From a religious perspective, there appears to be two possibilities: many of the moderate religions would be relatively open to the idea that the universe is teeming with life, a view bolstered by the Vatican astronomer recently. The fundamentalist religions would appear to have a problem, having accepted that the Earth is the ultimate focus of God’s work. It’s unlikely though that any of them will collapse, inoculated as they are against logic and evidence-based thinking. A bit of word-smithing will usually suffice for most of their congregations and to hell with those throwing stones from the outside. In other words: business as usual.

From a scientific perspective, the discovery on life should not come as a surprise. Over the last 400 years, a stong body of evidence has been built up that we are not so important, or unique, in the greater scheme of things. Given the vastness of the universe, and the ability of life forms to survive even in the most inhospitable of conditions on Earth, the discovery of extraterrestrial life would only bolster this viewpoint. Philosophically, the existence of life would be uncontroversial enough. What’s far more interesting would be the questions that this discovery would pose. What is the composition of the DNA? Would the chemical composition be different? What are the origins of life on Mars? Where else might we look for life? What would the implications be were we to bring samples back to earth? What would this tell us about the creation of artificial life in the lab? To put it mildly, the discovery would have the effect of reshaping and redirecting the research agenda in the 21st Century.

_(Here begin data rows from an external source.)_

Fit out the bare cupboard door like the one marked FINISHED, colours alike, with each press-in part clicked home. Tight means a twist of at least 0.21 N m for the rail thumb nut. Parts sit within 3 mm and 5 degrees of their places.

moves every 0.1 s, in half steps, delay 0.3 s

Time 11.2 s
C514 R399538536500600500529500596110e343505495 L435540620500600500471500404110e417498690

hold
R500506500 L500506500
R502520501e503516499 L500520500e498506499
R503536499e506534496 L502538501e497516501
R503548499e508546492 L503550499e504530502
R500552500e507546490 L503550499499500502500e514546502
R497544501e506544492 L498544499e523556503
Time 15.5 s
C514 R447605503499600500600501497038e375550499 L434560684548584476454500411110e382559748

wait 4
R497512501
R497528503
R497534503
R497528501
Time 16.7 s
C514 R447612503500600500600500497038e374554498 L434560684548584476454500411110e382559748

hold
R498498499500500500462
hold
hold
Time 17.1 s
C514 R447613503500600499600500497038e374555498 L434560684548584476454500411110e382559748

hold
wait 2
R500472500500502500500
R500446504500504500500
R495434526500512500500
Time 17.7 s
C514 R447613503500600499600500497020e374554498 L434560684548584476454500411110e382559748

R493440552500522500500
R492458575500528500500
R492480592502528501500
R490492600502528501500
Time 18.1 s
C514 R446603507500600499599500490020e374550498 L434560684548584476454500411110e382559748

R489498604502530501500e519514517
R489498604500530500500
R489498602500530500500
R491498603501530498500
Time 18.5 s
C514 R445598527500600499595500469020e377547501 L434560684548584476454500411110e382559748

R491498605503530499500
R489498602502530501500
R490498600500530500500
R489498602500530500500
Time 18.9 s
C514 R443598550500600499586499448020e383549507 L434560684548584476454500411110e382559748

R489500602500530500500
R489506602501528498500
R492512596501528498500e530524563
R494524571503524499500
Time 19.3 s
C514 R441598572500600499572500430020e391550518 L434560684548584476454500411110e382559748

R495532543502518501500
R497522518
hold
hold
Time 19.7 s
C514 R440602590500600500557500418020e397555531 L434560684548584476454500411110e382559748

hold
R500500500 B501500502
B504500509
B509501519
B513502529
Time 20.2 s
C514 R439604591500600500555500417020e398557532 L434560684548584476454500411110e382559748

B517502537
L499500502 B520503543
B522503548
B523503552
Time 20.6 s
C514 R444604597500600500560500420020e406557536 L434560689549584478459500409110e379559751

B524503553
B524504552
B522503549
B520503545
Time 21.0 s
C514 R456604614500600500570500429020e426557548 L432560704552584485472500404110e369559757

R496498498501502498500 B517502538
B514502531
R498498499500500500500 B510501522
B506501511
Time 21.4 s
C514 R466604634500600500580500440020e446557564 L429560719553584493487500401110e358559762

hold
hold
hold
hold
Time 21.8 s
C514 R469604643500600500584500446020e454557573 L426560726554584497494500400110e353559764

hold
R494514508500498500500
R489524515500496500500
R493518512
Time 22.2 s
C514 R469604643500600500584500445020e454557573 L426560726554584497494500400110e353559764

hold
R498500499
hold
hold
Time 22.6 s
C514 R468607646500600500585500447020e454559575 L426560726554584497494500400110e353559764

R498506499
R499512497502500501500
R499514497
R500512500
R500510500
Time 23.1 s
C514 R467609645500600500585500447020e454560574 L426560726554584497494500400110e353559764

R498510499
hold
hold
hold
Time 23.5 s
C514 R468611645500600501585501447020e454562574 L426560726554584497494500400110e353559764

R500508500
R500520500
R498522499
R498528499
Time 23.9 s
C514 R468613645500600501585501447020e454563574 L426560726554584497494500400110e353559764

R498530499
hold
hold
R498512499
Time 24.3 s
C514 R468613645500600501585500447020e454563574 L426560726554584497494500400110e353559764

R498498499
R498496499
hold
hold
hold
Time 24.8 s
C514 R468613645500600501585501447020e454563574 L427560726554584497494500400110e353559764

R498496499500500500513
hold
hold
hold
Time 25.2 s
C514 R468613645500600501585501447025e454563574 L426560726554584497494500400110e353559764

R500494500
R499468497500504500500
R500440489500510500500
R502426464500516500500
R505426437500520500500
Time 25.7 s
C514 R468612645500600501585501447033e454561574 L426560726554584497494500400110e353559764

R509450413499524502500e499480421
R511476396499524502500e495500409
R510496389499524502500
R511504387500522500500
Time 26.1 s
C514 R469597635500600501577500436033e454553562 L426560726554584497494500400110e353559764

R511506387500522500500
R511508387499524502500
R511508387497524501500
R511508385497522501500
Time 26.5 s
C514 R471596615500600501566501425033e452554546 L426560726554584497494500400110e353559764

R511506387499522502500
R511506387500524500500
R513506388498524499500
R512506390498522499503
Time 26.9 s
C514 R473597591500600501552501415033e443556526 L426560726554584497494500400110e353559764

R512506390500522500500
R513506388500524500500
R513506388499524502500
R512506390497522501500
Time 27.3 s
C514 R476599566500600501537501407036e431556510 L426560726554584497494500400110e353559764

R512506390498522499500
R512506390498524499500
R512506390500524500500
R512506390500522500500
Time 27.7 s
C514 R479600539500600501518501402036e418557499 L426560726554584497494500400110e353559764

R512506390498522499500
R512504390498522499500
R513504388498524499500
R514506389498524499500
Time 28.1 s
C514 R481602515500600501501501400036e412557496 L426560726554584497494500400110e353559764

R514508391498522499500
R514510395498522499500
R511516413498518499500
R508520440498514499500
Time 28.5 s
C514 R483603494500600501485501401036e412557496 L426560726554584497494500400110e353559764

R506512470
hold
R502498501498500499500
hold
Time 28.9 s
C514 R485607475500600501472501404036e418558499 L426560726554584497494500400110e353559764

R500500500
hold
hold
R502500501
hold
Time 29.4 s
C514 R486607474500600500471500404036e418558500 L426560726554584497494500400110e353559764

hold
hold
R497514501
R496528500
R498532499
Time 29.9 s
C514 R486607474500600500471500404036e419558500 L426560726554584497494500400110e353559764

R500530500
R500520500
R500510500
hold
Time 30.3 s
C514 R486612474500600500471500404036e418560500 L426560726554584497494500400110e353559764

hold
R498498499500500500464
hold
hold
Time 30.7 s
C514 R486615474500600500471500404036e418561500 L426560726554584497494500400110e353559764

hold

From a man-in-the-street perspective, it would be enlightening, a topic of conversation. I’m not sure if it would change anyone’s life irreperably, as we have now become so used to the announcement of impressive scientific discoveries in our lives. It would be a flitting moment of celebrity, until the media find something else to absorb their attention.

Maybe I’m wrong. Maybe this is moot and the more probable event of life not being found will be the result. In any case I’d welcome any views you might have.